There are two general strategies to traverse a tree *Depth First Search(DFS) In this strategy, we adopt the depth as the priority, so that one can start from the top and reach all the way down to certain left. We can further discuss preorder, inorder, postorder. *Breadth First Search(BFS) We scan the tree level by level, following the order of height, from top to bottom. The nodes on higher level woule be visited before the ones in lower level.

Given a binary tree, return the level order traversal of its nodes’ values. (ie, from left to right, level by level) traverse the tree

Recursion
The output list here is called `levels`, and hence the current level is just a length of this list len(levels).
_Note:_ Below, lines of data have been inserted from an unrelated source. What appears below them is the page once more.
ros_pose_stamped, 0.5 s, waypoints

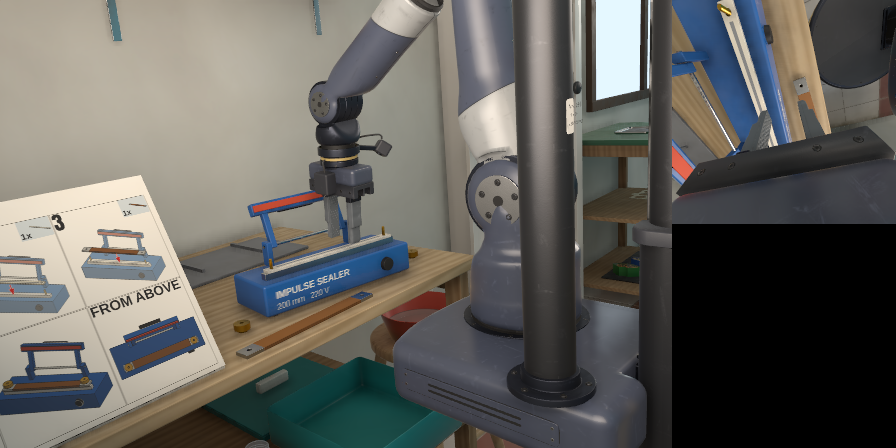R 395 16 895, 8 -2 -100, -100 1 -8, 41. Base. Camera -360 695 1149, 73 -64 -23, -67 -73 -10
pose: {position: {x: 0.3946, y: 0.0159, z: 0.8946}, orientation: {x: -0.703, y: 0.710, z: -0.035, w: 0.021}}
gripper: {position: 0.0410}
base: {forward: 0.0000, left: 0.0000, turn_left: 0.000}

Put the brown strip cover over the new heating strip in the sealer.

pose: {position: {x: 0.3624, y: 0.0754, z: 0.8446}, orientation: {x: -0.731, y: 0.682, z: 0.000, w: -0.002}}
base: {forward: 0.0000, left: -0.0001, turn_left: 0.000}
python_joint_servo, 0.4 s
Compare the number of a current level len(levels) with a node level `level`. If you're still on the previous level - add the newone by adding a new list into levels.

Append the node value to the last list in `levels`.

Process recursively child nodes if they are not None : helper(node.left / node.right, level + 1).

We can see from the picture, levels = [], helper(node = 1,level = 0)–>call left helper(node = 2, level = 1)–>right helper(node = 3,level =1),etc–>[[1],[2,3],[4,5]]

class Solution:
    def levelOrder(self, root):
        """
        :type root: TreeNode
        :rtype: List[List[int]]
        """
        levels = []
        if not root:
            return levels
        
        def helper(node, level):
            # start the current level
            if len(levels) == level:
                levels.append([])

            # append the current node value
            levels[level].append(node.val)

            # process child nodes for the next level
            if node.left:
                helper(node.left, level + 1)
            if node.right:
                helper(node.right, level + 1)
            
        helper(root, 0)
        return levels

Let’s try iteration way to do the BFS.We would keep track of node in queue. In Python the queue implementation with a fast atomic append() and popleft() is deque.

OMG, iteration is so much easier to understand and implement. We initiate queue with a root and level = 0

While queue is not empty, we add another level to levels, and pop elements from the queue and add the value to the levels. Here we need to keep track of the length of the level to make sure how many times we need to pop!!!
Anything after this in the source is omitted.